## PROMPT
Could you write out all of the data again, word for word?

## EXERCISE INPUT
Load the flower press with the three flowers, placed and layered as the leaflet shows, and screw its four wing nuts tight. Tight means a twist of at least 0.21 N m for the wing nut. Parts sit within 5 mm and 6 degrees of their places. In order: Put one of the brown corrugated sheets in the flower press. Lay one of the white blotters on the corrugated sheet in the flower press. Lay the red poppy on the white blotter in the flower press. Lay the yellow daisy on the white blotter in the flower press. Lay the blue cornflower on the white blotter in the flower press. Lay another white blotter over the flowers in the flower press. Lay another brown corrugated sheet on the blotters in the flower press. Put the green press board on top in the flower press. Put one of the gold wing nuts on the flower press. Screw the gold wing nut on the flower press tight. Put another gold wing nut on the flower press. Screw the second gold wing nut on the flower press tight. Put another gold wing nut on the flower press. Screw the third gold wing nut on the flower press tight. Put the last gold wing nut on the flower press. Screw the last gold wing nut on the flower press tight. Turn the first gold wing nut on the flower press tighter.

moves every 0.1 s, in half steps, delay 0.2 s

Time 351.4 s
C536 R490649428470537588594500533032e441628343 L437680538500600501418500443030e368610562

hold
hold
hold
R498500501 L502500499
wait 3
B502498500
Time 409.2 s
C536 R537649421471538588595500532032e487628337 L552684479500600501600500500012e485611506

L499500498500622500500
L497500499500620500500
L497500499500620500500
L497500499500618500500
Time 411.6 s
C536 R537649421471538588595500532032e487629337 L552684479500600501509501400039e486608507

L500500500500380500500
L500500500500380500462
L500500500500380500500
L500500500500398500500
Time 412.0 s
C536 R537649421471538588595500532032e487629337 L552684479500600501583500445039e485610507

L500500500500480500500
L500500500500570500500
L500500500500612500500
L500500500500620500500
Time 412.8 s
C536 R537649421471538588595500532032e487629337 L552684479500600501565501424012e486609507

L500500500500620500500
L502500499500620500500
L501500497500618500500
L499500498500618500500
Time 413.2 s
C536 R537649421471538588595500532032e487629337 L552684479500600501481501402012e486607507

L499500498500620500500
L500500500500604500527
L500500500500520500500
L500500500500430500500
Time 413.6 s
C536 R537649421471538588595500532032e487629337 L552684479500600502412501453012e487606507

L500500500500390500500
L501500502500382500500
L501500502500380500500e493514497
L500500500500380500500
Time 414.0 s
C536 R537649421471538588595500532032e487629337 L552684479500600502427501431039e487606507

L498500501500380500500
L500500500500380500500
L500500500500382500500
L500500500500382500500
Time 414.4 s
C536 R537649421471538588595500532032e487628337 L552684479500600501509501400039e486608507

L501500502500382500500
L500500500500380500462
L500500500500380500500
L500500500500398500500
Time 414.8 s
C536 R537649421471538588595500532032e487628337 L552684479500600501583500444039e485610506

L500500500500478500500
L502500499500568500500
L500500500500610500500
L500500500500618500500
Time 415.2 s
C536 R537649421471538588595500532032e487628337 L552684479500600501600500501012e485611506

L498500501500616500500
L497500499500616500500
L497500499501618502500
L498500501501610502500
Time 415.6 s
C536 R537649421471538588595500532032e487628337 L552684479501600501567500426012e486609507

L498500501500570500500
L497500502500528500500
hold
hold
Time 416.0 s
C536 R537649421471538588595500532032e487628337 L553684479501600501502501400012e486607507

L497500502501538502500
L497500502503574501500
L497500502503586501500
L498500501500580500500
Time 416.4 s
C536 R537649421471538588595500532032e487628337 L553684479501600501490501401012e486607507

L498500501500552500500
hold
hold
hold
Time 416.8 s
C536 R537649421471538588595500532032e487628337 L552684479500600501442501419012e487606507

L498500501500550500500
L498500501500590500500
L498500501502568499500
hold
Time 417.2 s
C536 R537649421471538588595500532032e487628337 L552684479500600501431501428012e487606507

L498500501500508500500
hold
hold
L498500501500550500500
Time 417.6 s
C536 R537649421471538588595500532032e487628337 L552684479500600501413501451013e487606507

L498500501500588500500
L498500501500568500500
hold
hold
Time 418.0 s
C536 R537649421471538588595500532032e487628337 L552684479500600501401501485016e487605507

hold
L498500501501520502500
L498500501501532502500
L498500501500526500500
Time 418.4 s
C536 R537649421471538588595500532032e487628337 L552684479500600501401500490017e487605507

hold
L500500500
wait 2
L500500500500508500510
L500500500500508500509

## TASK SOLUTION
Load the flower press with the three flowers, placed and layered as the leaflet shows, and screw its four wing nuts tight. Tight means a twist of at least 0.21 N m for the wing nut. Parts sit within 5 mm and 6 degrees of their places. In order: Put one of the brown corrugated sheets in the flower press. Lay one of the white blotters on the corrugated sheet in the flower press. Lay the red poppy on the white blotter in the flower press. Lay the yellow daisy on the white blotter in the flower press. Lay the blue cornflower on the white blotter in the flower press. Lay another white blotter over the flowers in the flower press. Lay another brown corrugated sheet on the blotters in the flower press. Put the green press board on top in the flower press. Put one of the gold wing nuts on the flower press. Screw the gold wing nut on the flower press tight. Put another gold wing nut on the flower press. Screw the second gold wing nut on the flower press tight. Put another gold wing nut on the flower press. Screw the third gold wing nut on the flower press tight. Put the last gold wing nut on the flower press. Screw the last gold wing nut on the flower press tight. Turn the first gold wing nut on the flower press tighter.

moves every 0.1 s, in half steps, delay 0.2 s

Time 351.4 s
C536 R490649428470537588594500533032e441628343 L437680538500600501418500443030e368610562

hold
hold
hold
R498500501 L502500499
wait 3
B502498500
Time 409.2 s
C536 R537649421471538588595500532032e487628337 L552684479500600501600500500012e485611506

L499500498500622500500
L497500499500620500500
L497500499500620500500
L497500499500618500500
Time 411.6 s
C536 R537649421471538588595500532032e487629337 L552684479500600501509501400039e486608507

L500500500500380500500
L500500500500380500462
L500500500500380500500
L500500500500398500500
Time 412.0 s
C536 R537649421471538588595500532032e487629337 L552684479500600501583500445039e485610507

L500500500500480500500
L500500500500570500500
L500500500500612500500
L500500500500620500500
Time 412.8 s
C536 R537649421471538588595500532032e487629337 L552684479500600501565501424012e486609507

L500500500500620500500
L502500499500620500500
L501500497500618500500
L499500498500618500500
Time 413.2 s
C536 R537649421471538588595500532032e487629337 L552684479500600501481501402012e486607507

L499500498500620500500
L500500500500604500527
L500500500500520500500
L500500500500430500500
Time 413.6 s
C536 R537649421471538588595500532032e487629337 L552684479500600502412501453012e487606507

L500500500500390500500
L501500502500382500500
L501500502500380500500e493514497
L500500500500380500500
Time 414.0 s
C536 R537649421471538588595500532032e487629337 L552684479500600502427501431039e487606507

L498500501500380500500
L500500500500380500500
L500500500500382500500
L500500500500382500500
Time 414.4 s
C536 R537649421471538588595500532032e487628337 L552684479500600501509501400039e486608507

L501500502500382500500
L500500500500380500462
L500500500500380500500
L500500500500398500500
Time 414.8 s
C536 R537649421471538588595500532032e487628337 L552684479500600501583500444039e485610506

L500500500500478500500
L502500499500568500500
L500500500500610500500
L500500500500618500500
Time 415.2 s
C536 R537649421471538588595500532032e487628337 L552684479500600501600500501012e485611506

L498500501500616500500
L497500499500616500500
L497500499501618502500
L498500501501610502500
Time 415.6 s
C536 R537649421471538588595500532032e487628337 L552684479501600501567500426012e486609507

L498500501500570500500
L497500502500528500500
hold
hold
Time 416.0 s
C536 R537649421471538588595500532032e487628337 L553684479501600501502501400012e486607507

L497500502501538502500
L497500502503574501500
L497500502503586501500
L498500501500580500500
Time 416.4 s
C536 R537649421471538588595500532032e487628337 L553684479501600501490501401012e486607507

L498500501500552500500
hold
hold
hold
Time 416.8 s
C536 R537649421471538588595500532032e487628337 L552684479500600501442501419012e487606507

L498500501500550500500
L498500501500590500500
L498500501502568499500
hold
Time 417.2 s
C536 R537649421471538588595500532032e487628337 L552684479500600501431501428012e487606507

L498500501500508500500
hold
hold
L498500501500550500500
Time 417.6 s
C536 R537649421471538588595500532032e487628337 L552684479500600501413501451013e487606507

L498500501500588500500
L498500501500568500500
hold
hold
Time 418.0 s
C536 R537649421471538588595500532032e487628337 L552684479500600501401501485016e487605507

hold
L498500501501520502500
L498500501501532502500
L498500501500526500500
Time 418.4 s
C536 R537649421471538588595500532032e487628337 L552684479500600501401500490017e487605507

hold
L500500500
wait 2
L500500500500508500510
L500500500500508500509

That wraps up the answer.